Gerard Mateo y el director del SCT, Ramon Lamiel
Cataluña, más cerca de recuperar los peajes cinco años después de suprimirlos
"La recuperación de los peajes ni siquiera llega a propuesta, promesa o compromiso; está en la fase catalana por excelencia: la reflexión"
Acaban de cumplirse cinco años del fin de los peajes en Cataluña, pero estamos más cerca de recuperarlos.
No volverán mañana. Ni pasado mañana. Ni siquiera está decidido ni el cuándo ni el cómo –las barreras han pasado a mejor vida–. Pero se habla de ello. Algo se mueve.
Hace cinco años, retirar los peajes era poco menos que una cuestión de dignidad. Se levantaron las barreras y se acabó aquello de pagar por circular. Victoria. Fiesta. O no.
Este lustro nos ha enseñado que no se hicieron bien los deberes. Que nadie supo calcular cómo afectaría realmente el fin del cobro por circular. Toca deshacer.
El presidente Illa ya ha admitido que la decisión merece una revisión.
Su secretario de Movilidad, Manel Nadal, ha llegado a poner plazo a la posibilidad de recuperarlos: dos o tres años, si existe consenso político.
Y el Servei Català de Trànsit estudia modelos como el neerlandés, con un pago por uso que permitiría cobrar según la carretera, la hora o la congestión.
Todo está, pues, en el aire. La recuperación de los peajes ni siquiera llega a propuesta, promesa o compromiso. Está en la fase catalana por excelencia: la reflexión.
Y hay que reconocer que el Govern ha cambiado de actitud. Después de años de inmovilismo, ahora se revisa todo. Se estudia todo. Se debate todo.
Pero tras dos años de mandato, sin embargo, quizá ha llegado el momento de que el Ejecutivo de Illa empiece a hacer un poco más y a anunciar un poco menos.
De lo contrario, pueden pasar otros cinco años. No pasa nada. Illa quiere gobernar otros diez. Tiene tiempo si la aritmética se lo permite.
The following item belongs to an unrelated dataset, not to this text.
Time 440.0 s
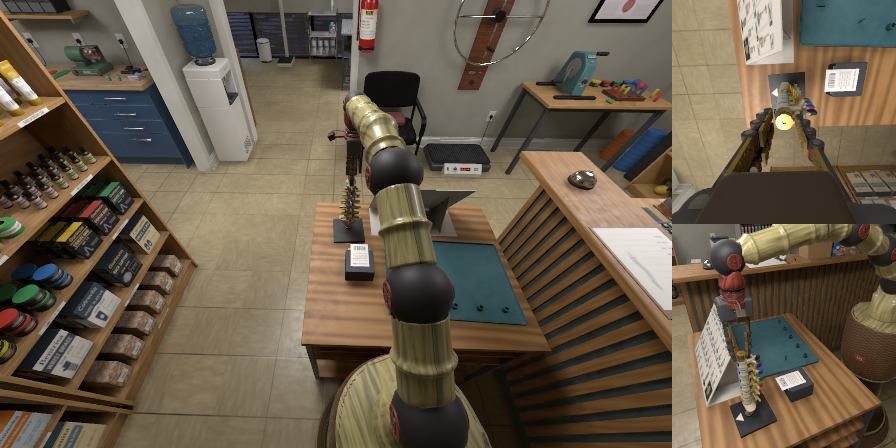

Además, tampoco hay prisa con los peajes, pues si se cumplen los plazos sugeridos por Nadal, la novedad llegaría peligrosamente cerca de las próximas elecciones.
La ciudadanía seguramente comprendería la recuperación del cobro, harta de la saturación de ciertas vías. Pero explicárselo a las puertas de las elecciones puede restar votos.
Sobre todo porque Aliança Catalana va como una moto. Las encuestas empiezan a situarla en unas cifras que hace no demasiado tiempo parecían imposibles.
De momento, Cataluña está un paso más cerca de recuperar los peajes. Pero solo un paso. El siguiente ya veremos quién se atreve a darlo.